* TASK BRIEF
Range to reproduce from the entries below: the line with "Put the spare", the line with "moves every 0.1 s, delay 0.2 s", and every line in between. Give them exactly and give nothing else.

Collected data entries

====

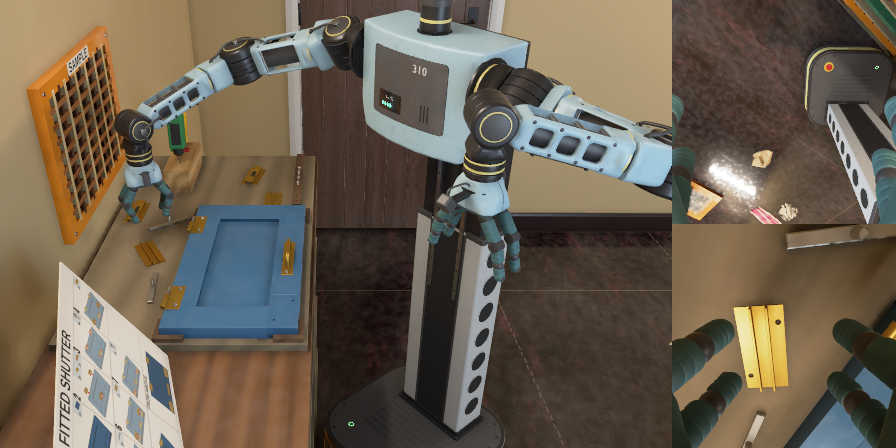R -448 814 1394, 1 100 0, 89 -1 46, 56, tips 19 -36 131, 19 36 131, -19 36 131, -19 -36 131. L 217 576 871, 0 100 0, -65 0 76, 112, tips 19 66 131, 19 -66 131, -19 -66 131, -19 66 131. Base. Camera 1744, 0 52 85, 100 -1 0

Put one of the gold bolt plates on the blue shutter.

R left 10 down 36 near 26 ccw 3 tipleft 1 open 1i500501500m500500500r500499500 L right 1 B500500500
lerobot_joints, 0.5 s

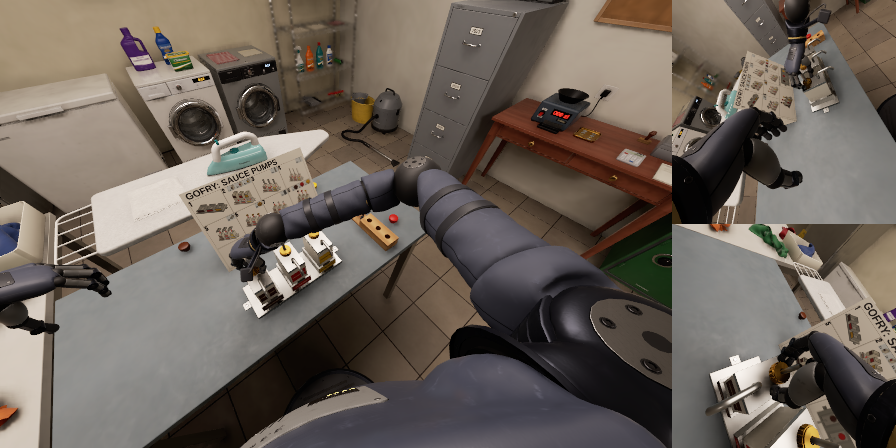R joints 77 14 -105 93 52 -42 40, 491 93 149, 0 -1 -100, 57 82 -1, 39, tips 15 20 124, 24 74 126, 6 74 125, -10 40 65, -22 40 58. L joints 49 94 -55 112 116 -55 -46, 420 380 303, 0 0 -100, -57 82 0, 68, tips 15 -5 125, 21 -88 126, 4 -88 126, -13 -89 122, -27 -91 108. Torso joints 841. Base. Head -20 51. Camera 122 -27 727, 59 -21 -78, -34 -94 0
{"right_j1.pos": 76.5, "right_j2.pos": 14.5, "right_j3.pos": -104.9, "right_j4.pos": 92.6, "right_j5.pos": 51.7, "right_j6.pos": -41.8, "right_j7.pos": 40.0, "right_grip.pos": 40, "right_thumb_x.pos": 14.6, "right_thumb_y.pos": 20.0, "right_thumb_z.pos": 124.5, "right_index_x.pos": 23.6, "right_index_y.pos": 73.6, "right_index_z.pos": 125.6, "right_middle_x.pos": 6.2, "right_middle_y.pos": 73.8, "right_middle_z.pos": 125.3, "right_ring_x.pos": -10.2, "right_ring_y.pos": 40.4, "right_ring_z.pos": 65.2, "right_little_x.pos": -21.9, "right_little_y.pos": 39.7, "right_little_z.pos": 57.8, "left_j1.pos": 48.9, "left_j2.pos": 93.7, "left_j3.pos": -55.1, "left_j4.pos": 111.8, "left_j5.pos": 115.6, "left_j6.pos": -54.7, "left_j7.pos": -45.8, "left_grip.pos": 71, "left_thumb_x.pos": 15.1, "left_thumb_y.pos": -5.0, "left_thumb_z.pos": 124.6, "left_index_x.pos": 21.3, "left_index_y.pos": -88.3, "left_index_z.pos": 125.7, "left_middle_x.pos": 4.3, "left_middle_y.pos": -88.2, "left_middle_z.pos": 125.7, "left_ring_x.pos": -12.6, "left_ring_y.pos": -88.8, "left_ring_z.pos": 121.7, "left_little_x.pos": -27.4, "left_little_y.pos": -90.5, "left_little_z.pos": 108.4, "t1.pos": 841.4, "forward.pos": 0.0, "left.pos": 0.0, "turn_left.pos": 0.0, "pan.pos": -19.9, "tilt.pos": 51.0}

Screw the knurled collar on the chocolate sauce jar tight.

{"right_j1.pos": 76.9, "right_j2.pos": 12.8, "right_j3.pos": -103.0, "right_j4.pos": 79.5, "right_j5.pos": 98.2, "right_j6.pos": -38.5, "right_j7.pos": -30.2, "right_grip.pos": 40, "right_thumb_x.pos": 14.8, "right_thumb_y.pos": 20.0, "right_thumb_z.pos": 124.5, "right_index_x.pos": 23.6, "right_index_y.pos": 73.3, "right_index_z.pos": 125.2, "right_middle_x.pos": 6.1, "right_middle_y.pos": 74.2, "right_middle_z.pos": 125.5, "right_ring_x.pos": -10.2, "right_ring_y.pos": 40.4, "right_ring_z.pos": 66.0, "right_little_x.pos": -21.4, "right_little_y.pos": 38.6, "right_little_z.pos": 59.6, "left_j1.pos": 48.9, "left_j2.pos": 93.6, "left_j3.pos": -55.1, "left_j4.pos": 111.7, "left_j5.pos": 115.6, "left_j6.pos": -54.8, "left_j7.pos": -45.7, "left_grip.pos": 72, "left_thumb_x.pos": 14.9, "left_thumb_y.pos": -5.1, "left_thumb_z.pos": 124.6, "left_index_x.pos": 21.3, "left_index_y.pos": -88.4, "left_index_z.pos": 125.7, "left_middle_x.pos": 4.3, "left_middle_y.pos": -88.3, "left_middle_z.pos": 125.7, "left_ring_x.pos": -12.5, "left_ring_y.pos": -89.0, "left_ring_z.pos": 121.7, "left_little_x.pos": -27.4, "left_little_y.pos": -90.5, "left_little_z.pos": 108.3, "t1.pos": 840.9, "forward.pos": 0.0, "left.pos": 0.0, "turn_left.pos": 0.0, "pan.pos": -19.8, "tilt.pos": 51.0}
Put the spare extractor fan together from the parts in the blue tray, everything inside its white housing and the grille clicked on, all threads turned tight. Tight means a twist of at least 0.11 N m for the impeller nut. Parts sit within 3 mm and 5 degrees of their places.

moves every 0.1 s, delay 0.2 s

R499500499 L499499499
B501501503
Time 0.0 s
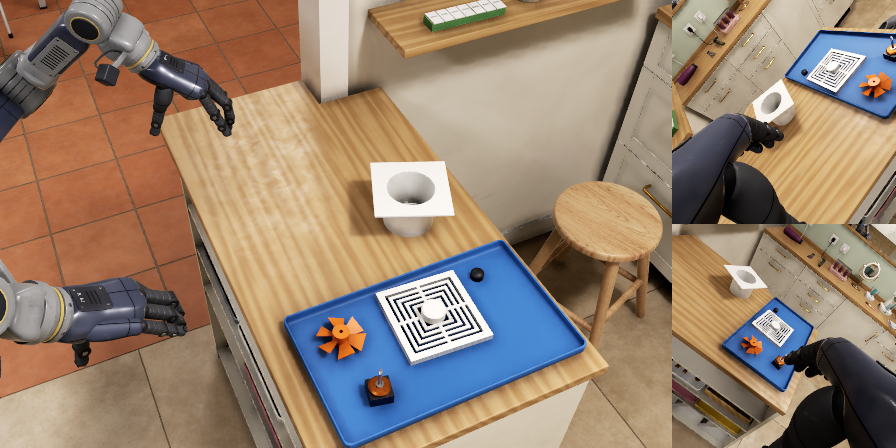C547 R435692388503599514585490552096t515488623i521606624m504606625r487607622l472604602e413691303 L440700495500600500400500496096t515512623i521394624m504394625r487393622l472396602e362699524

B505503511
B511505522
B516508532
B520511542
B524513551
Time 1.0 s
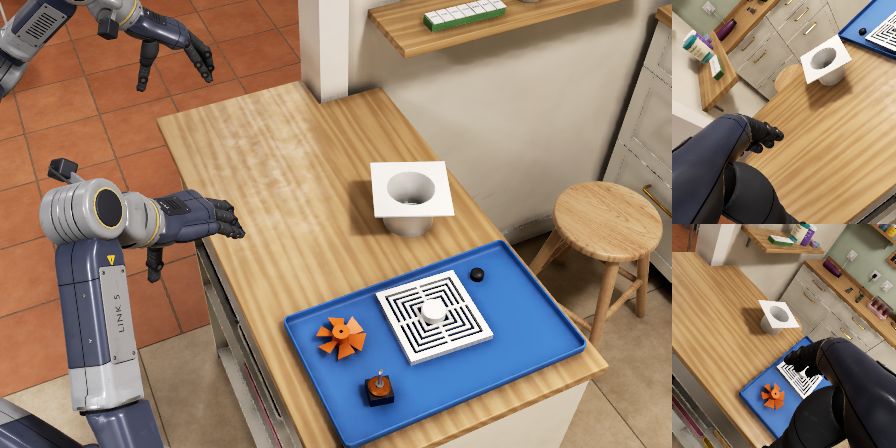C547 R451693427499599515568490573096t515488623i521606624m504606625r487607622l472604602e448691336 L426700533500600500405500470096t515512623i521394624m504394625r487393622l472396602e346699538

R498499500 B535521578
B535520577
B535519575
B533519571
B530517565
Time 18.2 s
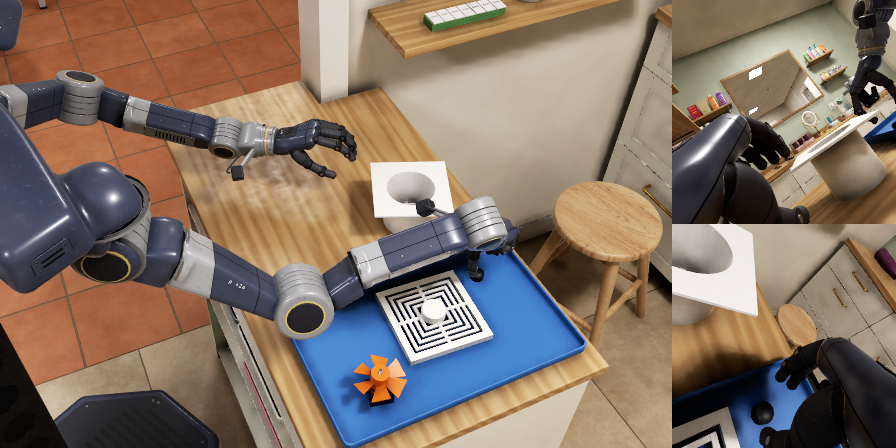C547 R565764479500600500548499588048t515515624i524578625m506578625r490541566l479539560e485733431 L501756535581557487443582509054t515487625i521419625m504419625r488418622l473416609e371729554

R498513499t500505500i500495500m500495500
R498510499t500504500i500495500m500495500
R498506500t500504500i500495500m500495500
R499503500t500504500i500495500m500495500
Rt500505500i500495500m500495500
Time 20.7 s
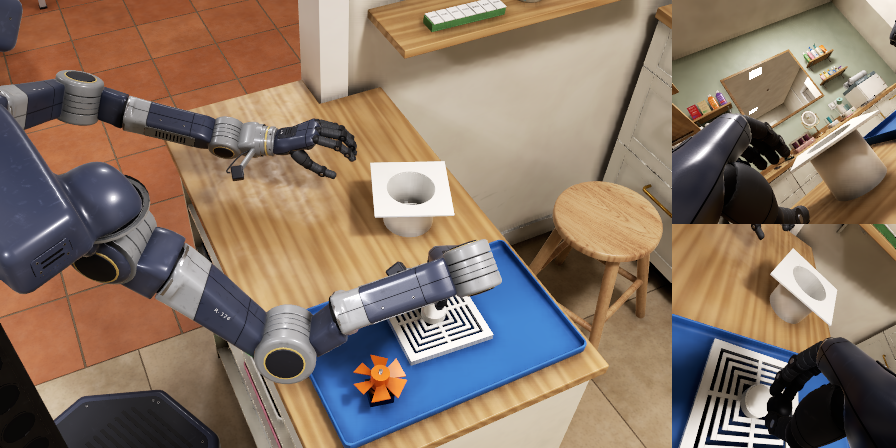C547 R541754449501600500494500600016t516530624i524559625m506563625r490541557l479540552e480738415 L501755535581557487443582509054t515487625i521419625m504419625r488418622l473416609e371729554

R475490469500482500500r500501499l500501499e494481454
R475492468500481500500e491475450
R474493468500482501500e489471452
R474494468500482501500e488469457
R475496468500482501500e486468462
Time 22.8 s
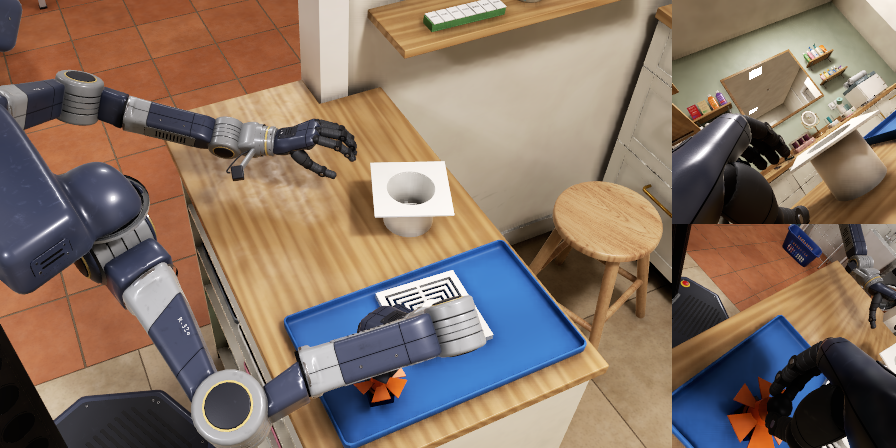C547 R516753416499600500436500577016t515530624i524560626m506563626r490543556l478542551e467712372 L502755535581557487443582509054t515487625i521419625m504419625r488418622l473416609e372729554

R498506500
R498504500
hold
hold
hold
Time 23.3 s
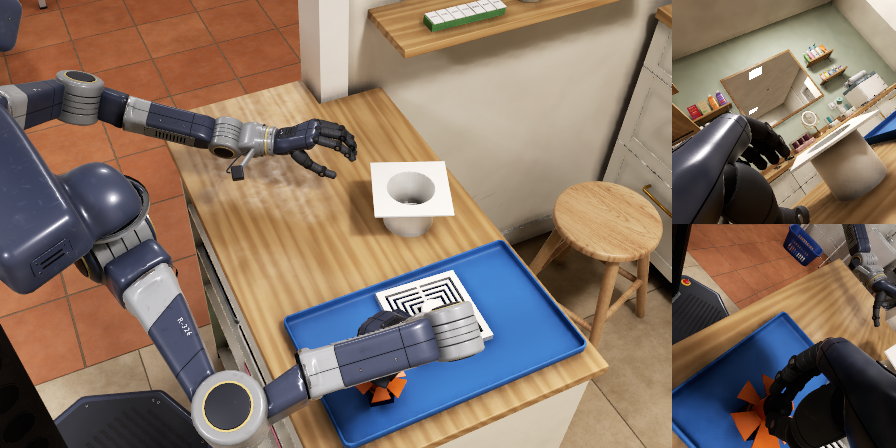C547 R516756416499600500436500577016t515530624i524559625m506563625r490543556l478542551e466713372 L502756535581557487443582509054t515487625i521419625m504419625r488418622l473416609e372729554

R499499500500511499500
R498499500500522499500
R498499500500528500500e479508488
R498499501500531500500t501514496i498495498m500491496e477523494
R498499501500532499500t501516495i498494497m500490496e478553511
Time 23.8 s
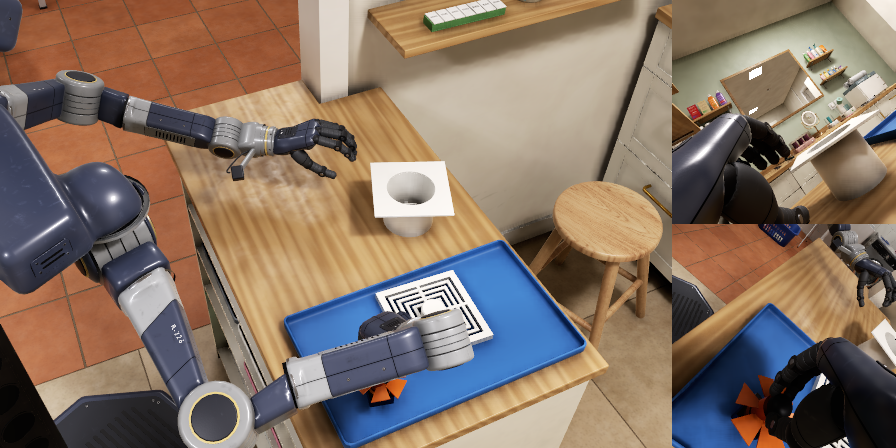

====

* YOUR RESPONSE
Put the spare extractor fan together from the parts in the blue tray, everything inside its white housing and the grille clicked on, all threads turned tight. Tight means a twist of at least 0.11 N m for the impeller nut. Parts sit within 3 mm and 5 degrees of their places.

moves every 0.1 s, delay 0.2 s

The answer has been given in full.